D-backs’ Hall: Worried about hit batters, but beanings are not intentional
Apr 14, 2016, 11:04 AM
(AP Photo/Kelvin Kuo)
You don’t need to go too far back in history to find episodes of bad blood between the Arizona Diamondbacks and Los Angeles Dodgers.
Batters getting hit, yelling, fighting, trash talking were all fairly customary when the teams would match up on the diamond.
Yet, it seemed as though tensions cooled last season as the D-backs underwent a change at manager and general manager, and the focus when the two teams played returned to the games themselves.
Tuesday, however, the D-backs’ Nick Ahmed and Jean Segura were hit by pitches, while the Dodgers’ Yasiel Puig was also plunked in a 4-2 Arizona win.
The following game, which the Dodgers won 3-1, saw L.A.’s Joc Pederson get hit once and Justin Turner twice, with the second coming in the seventh inning. At that point tempers heated up, and it got to the point where D-backs manager Chip Hale got into a shouting match with Dodgers pitching coach Rick Honeycutt.
“I guess their pitching coach didn’t care for their guys getting hit,” Hale said of the heated exchange. “It was OK yesterday when our two guys got hit in the wrist, but tonight it wasn’t right — even though the last pitch Barrett threw was a slider. Pitching in is part of the game, we know that, but I’m not going to allow anybody from the other team to yell toward my dugout — whoever he’s yelling at — it’s not acceptable.”

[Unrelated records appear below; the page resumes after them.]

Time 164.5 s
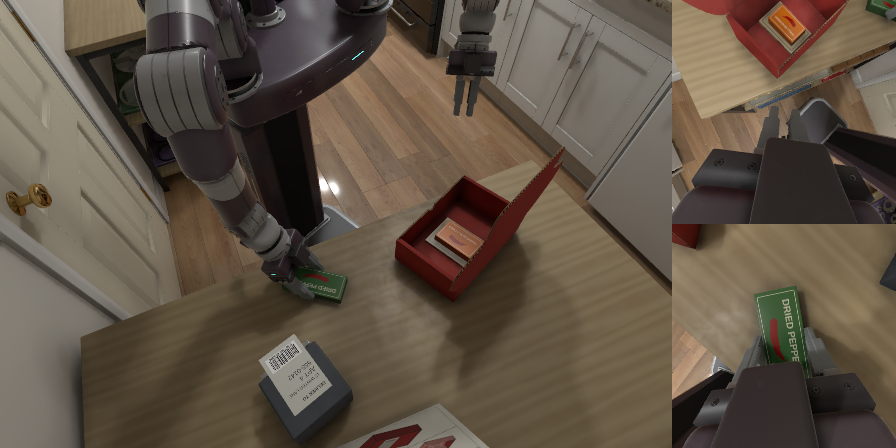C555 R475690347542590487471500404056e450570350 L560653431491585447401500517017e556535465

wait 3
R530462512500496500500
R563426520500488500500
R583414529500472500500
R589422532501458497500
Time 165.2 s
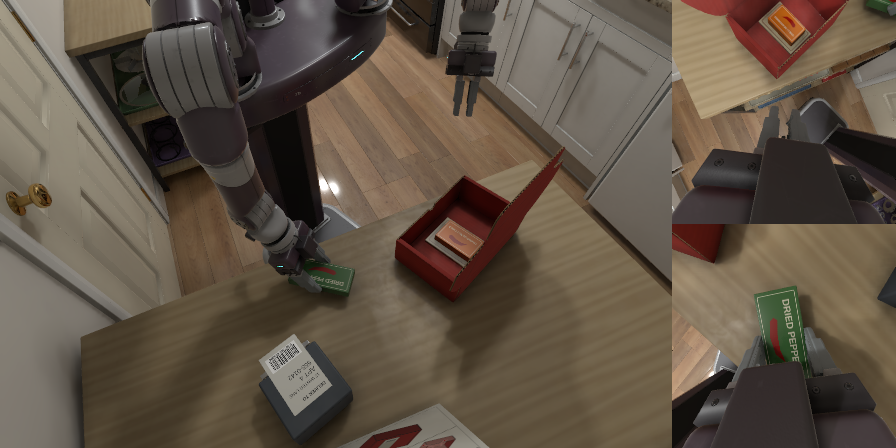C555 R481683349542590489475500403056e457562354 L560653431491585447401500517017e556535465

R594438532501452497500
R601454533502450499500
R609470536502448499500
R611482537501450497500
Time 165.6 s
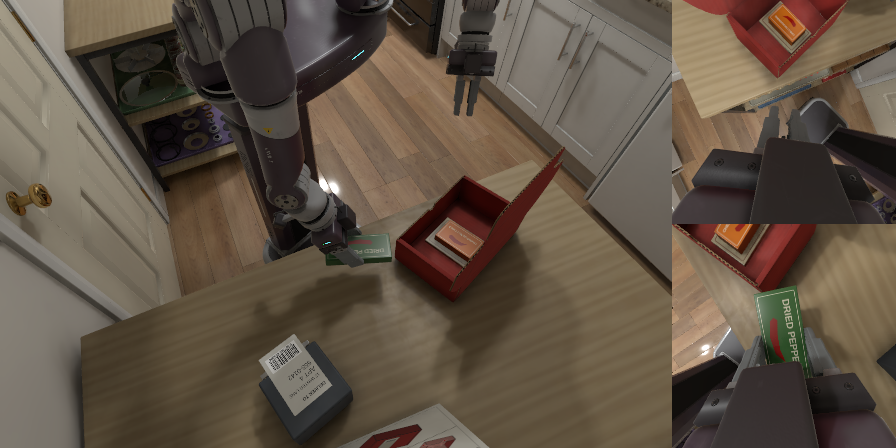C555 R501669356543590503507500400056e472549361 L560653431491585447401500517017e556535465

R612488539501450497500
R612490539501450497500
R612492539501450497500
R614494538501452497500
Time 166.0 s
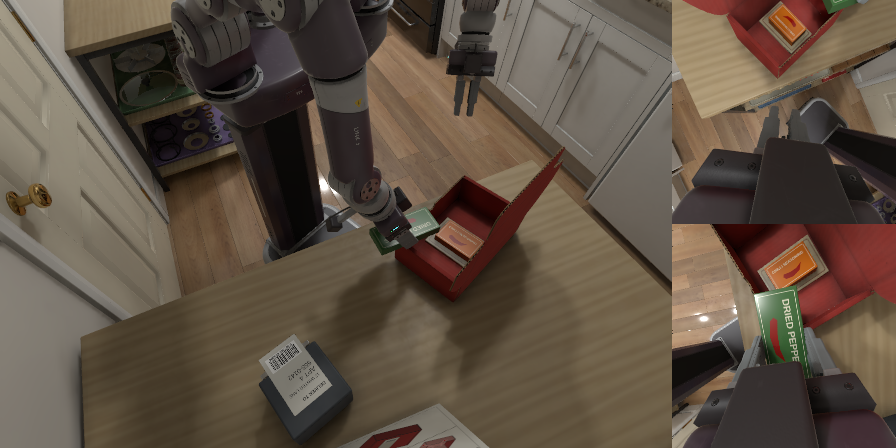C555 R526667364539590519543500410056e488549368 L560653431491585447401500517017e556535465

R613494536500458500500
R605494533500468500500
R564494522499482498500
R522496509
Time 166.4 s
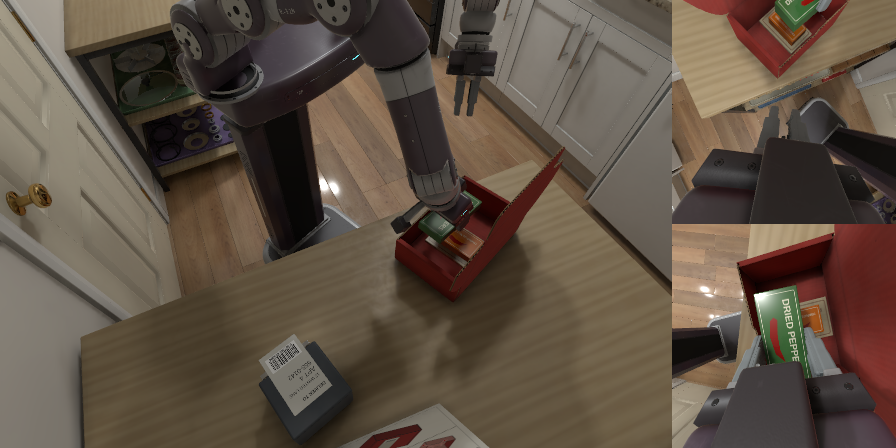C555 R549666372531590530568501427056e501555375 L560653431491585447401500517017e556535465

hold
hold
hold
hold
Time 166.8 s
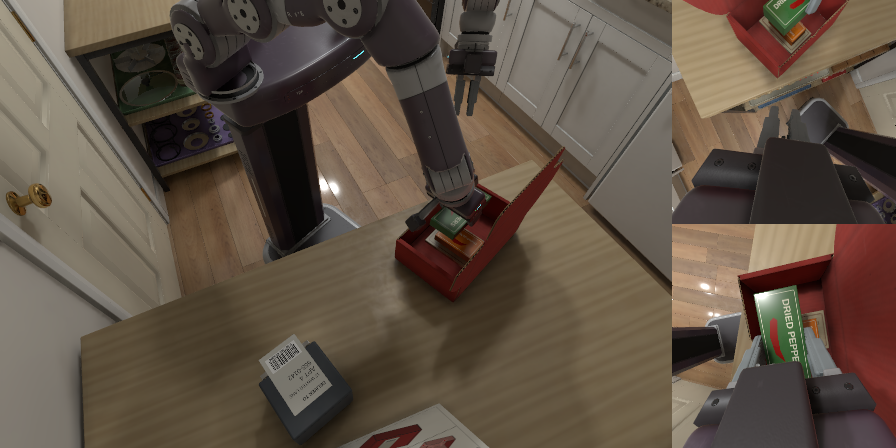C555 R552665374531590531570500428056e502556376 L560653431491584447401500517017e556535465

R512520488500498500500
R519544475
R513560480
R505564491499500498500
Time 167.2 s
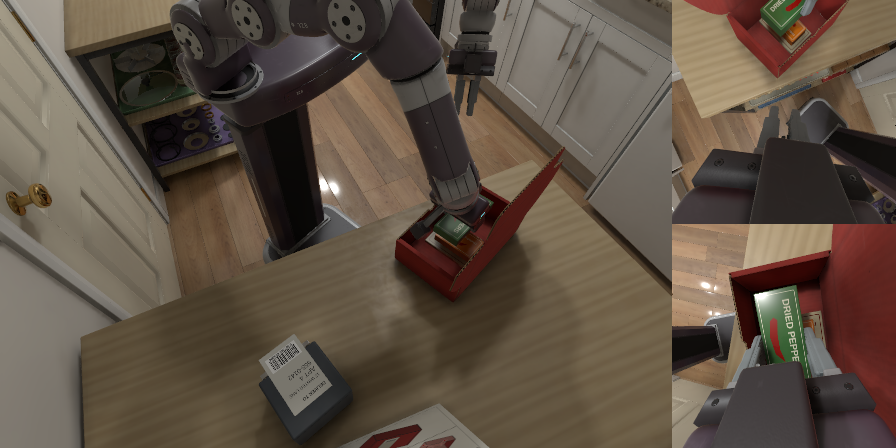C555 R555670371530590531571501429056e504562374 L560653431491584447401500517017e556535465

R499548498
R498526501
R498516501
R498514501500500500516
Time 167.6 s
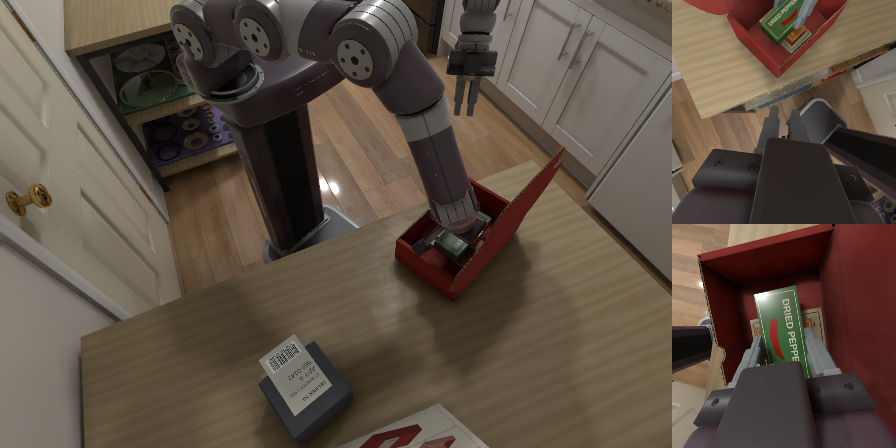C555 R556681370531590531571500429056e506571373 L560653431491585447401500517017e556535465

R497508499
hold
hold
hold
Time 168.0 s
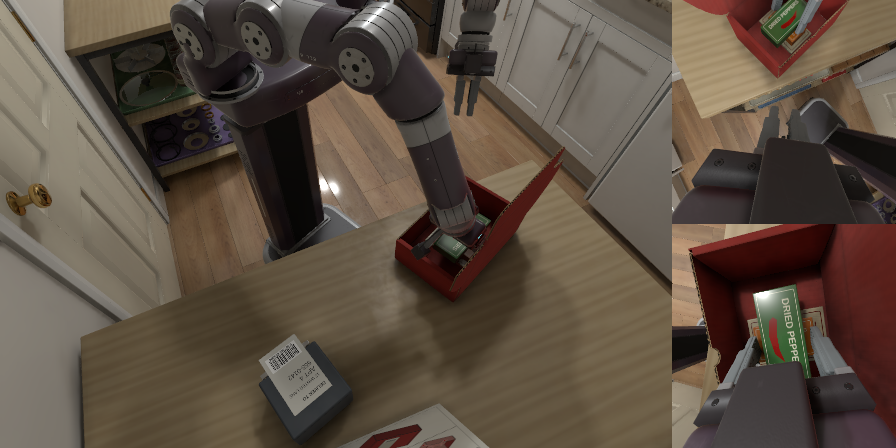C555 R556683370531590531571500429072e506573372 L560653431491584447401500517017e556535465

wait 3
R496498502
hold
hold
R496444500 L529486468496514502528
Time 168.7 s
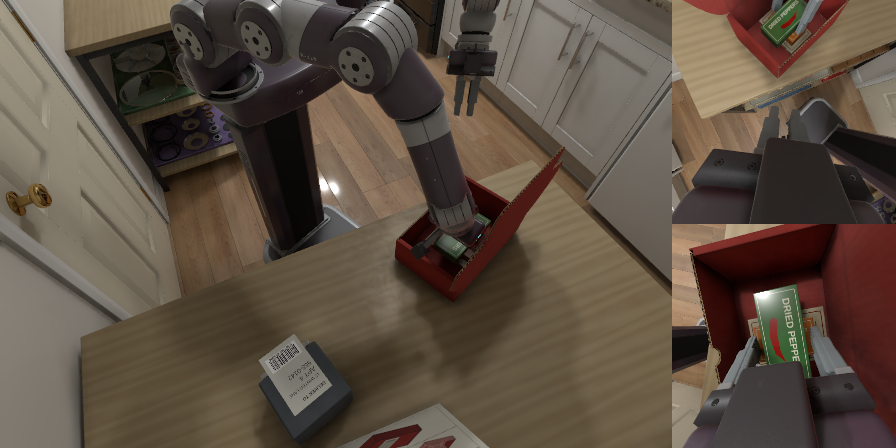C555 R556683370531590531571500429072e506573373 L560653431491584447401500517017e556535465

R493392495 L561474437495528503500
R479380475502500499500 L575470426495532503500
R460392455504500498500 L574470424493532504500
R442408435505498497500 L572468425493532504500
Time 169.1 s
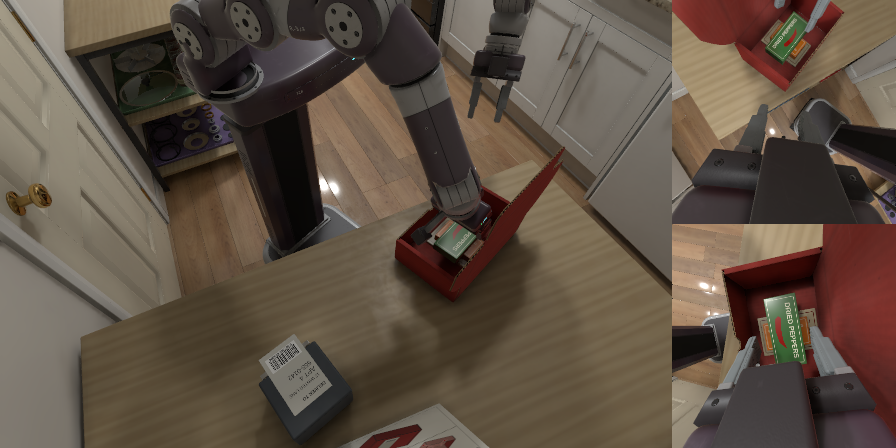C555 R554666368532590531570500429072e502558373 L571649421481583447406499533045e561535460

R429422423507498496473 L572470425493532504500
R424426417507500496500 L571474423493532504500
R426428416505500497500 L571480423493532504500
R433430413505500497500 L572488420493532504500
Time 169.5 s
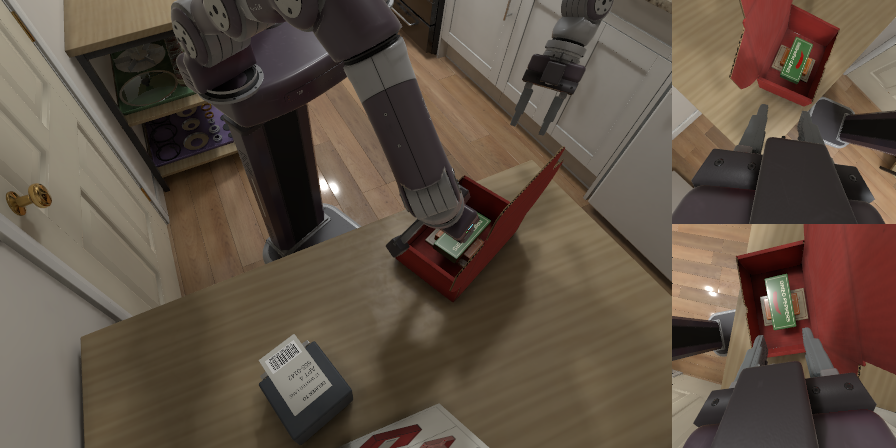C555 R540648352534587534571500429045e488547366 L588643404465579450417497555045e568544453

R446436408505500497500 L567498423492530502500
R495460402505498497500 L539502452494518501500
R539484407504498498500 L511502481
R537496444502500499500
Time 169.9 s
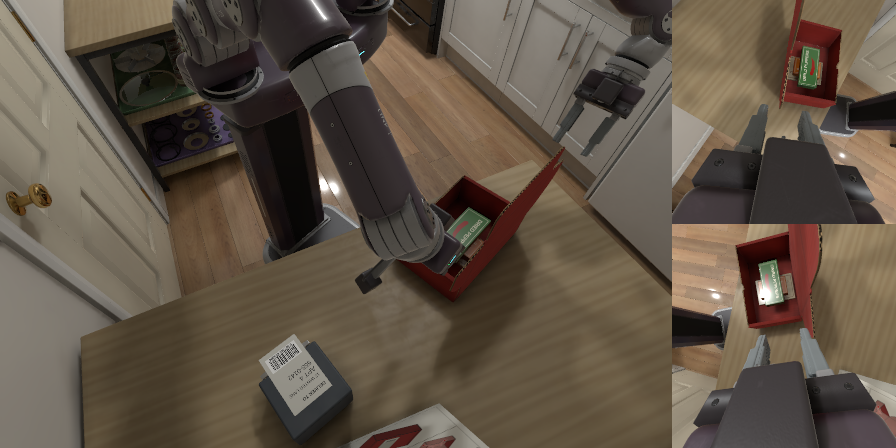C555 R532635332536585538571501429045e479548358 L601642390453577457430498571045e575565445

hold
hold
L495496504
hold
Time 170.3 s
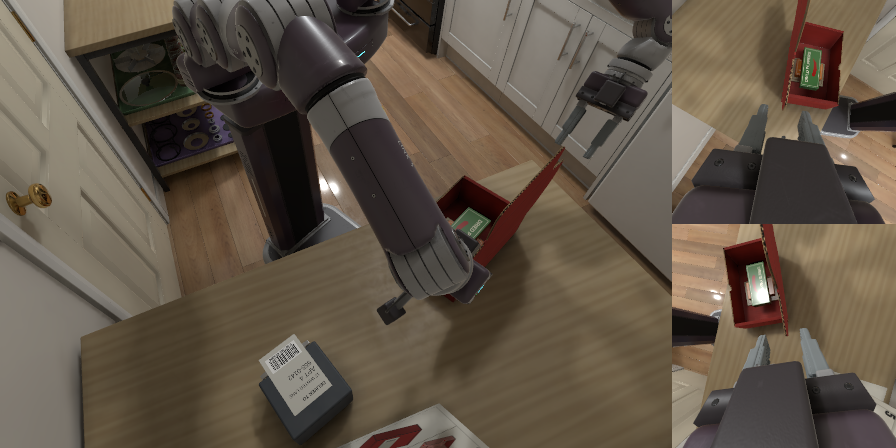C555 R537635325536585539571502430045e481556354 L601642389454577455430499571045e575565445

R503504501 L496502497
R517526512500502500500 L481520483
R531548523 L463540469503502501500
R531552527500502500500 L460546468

Hale, of course, was sticking up for his players, as any good manager would.
Derrick Hall, the D-backs’ president, saw it all and is a little concerned with the number of hit batters this series. He said he’s not sure if anything that has transpired has been retaliatory of nature, but it’s something that you have to worry about.
“I actually don’t think so, but you’ve got to worry,” he told Doug and Wolf on Arizona Sports 98.7 FM Thursday morning. “And in this day in age there’s a lot of talk of pitching in and we’re trying to do that, and that’s why we’re hitting guys too.
“I can tell you it’s not intentional.”
Entering play Thursday the Diamondbacks actually lead baseball in pitchers hitting opposing batters, with nine hit by pitches, and are tied for seventh in their own batters getting hit, with four.
But while those stats may jump out a bit, there are two important things to remember: one, it’s still very early in the season, and two, players getting hit by pitches is a part of the game, albeit one that can have dramatic consequences.
Hall pointed to how the D-backs have lost key players like A.J. Pollock and Paul Goldschmidt for a significant amount of time due to them being hit by pitches, so he understands the danger that comes when a pitch goes too far inside.
But at the same time, for a pitcher the risk of not pitching inside is leaving a ball too far out over the plate, which could then lead to a different kind of trouble.
So while no one was necessarily trying to hit anyone Wednesday night, the risk D-backs pitchers are taking is not unlike the one every pitcher in baseball does when they try to claim the inside part of the plate. Furthermore, if a pitcher is intentionally trying to hit a batter, they won’t normally throw a breaking ball, as Jake Barrett did when he hit Turner in the seventh.
That’s why, in terms of things to be upset about, Hale and even Hall believe the Dodgers were out of line.
“You don’t intentionally hit somebody with an off-speed pitch, that’s baseball,” he said. “If you’re going to hit somebody, you’re going to hit them with a fastball, usually, in the middle of the back. But that’s not what happened here.”
The final game of the series is Thursday night, and including that matchup the teams will play 17 more times this season, with seven of those affairs taking place in Dodger Stadium. Hall said Wednesday night’s game was a weird one, which seems to happen whenever the D-backs play in Los Angeles.
“It’s an odd matchup, us and the Dodgers, because there is that animosity and the rivalry is there now, I think it’s stronger than it’s ever been,” he said. “And I think we’re watching; I think umpires are watching, too. If you’re going to hit guys there’s going to be warnings, or there should be warnings, and I think everybody’s on alert.”